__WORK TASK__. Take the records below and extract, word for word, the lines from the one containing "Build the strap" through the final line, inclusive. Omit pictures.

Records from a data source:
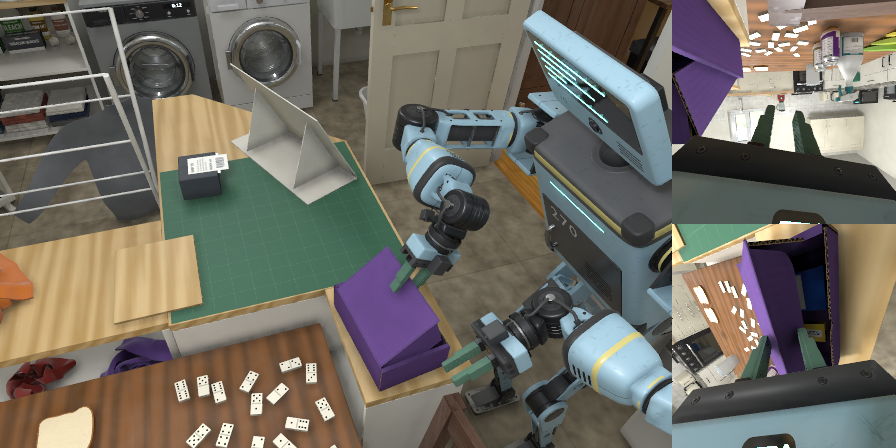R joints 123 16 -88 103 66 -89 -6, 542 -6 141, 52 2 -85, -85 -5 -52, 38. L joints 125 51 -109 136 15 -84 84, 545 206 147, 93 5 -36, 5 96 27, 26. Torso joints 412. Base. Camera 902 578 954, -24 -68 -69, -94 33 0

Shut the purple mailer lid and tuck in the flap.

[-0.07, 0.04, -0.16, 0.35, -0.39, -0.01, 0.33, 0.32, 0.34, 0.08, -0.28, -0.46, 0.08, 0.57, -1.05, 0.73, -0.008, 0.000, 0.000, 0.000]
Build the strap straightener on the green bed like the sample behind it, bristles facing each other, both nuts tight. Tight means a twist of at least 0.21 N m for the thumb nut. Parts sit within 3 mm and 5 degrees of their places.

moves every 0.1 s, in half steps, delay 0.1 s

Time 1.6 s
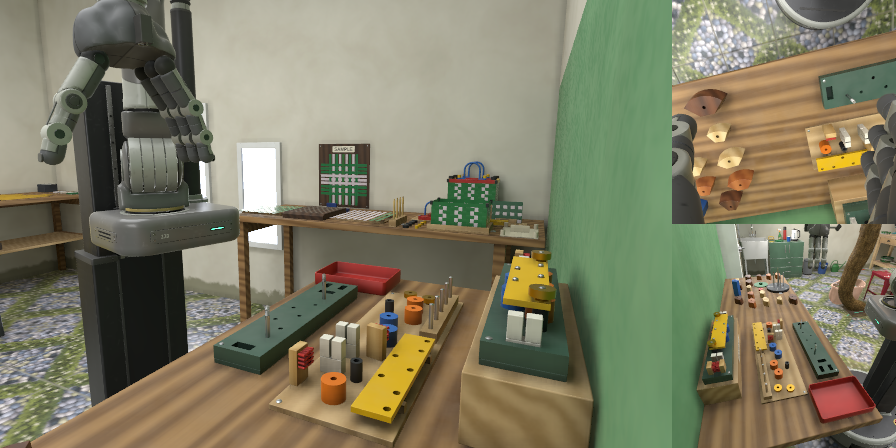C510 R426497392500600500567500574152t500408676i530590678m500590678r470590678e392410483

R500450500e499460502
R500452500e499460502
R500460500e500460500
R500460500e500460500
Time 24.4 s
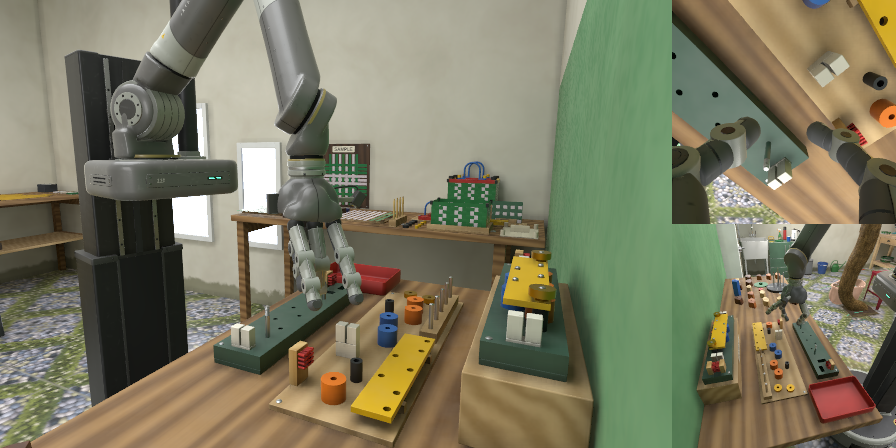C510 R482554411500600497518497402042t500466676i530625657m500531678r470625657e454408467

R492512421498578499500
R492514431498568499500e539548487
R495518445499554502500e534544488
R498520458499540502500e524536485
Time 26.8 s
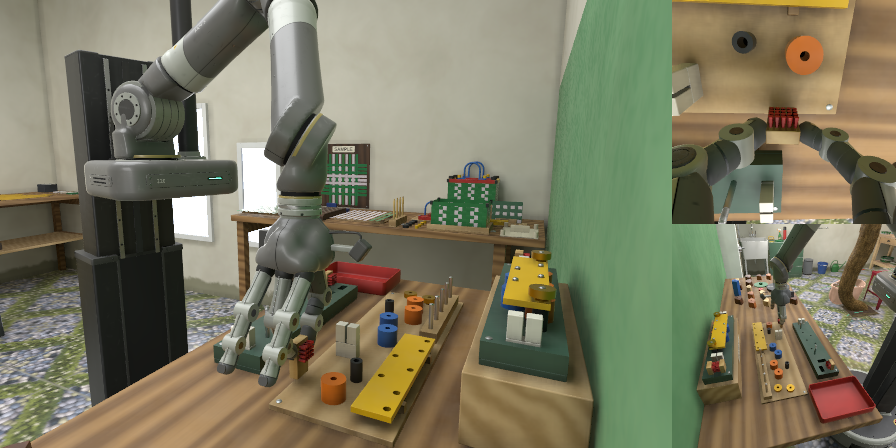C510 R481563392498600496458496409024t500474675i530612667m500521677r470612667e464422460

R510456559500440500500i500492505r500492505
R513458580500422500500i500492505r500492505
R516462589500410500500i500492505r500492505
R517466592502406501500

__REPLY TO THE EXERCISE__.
Build the strap straightener on the green bed like the sample behind it, bristles facing each other, both nuts tight. Tight means a twist of at least 0.21 N m for the thumb nut. Parts sit within 3 mm and 5 degrees of their places.

moves every 0.1 s, in half steps, delay 0.1 s

Time 1.6 s
C510 R426497392500600500567500574152t500408676i530590678m500590678r470590678e392410483

R500450500e499460502
R500452500e499460502
R500460500e500460500
R500460500e500460500
Time 24.4 s
C510 R482554411500600497518497402042t500466676i530625657m500531678r470625657e454408467

R492512421498578499500
R492514431498568499500e539548487
R495518445499554502500e534544488
R498520458499540502500e524536485
Time 26.8 s
C510 R481563392498600496458496409024t500474675i530612667m500521677r470612667e464422460

R510456559500440500500i500492505r500492505
R513458580500422500500i500492505r500492505
R516462589500410500500i500492505r500492505
R517466592502406501500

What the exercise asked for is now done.